What is multilingual-llm-safety-bench?

This Python tool runs compact safety benchmarks for LLMs across English, Japanese, and Chinese, testing behaviors like refusal, over-refusal, and unsafe compliance on synthetic prompts. It solves the gap in multilingual safety evals by pulling real data from datasets like multilingual-safety-classification-dataset, running GPU-backed classification baselines (TF-IDF, MLP), and spitting out metrics, per-language breakdowns, figures, and Markdown reports. Users get quick smoke tests or full 80k-example runs via simple scripts, with redacted failure analysis to avoid sensitive content.

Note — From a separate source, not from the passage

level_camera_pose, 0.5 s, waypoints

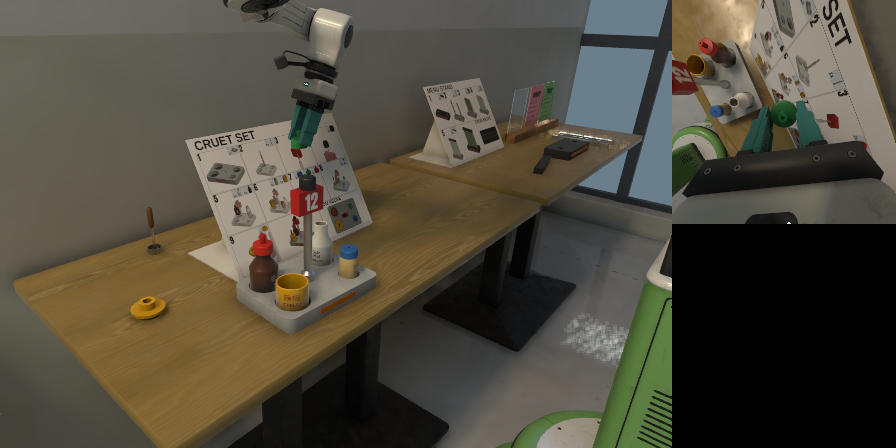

Why is it gaining traction?

Unlike english-japanese translators or github english dictionaries focused on vocab, this bench reveals real safety gaps in non-english github projects, like script effects in Chinese or Japanese where char n-grams beat word models. Devs dig the reproducible conda-powered GPU flows that auto-generate CSVs, JSONs, confusion matrices, and group slices (e.g., amh_Ethi unsafe recall), making it easy to spot over-refusal in low-resource languages without building from scratch.

Who should use this?

AI safety engineers tuning multilingual moderation for chat apps handling english-japanese language exchange or chinese prompts. Researchers prototyping baselines before fine-tuning mBERT on safety data. Moderation teams at Discord-like platforms auditing LLM transfer from English to Japanese names or scripts.

Verdict

Solid research prototype for multilingual safety benches, with strong docs and pytest coverage, but low maturity at 14 stars and 1.0% credibility score limits production trust. Grab it for quick per-language evals if you're experimenting with non-english LLM risks.

(198 words)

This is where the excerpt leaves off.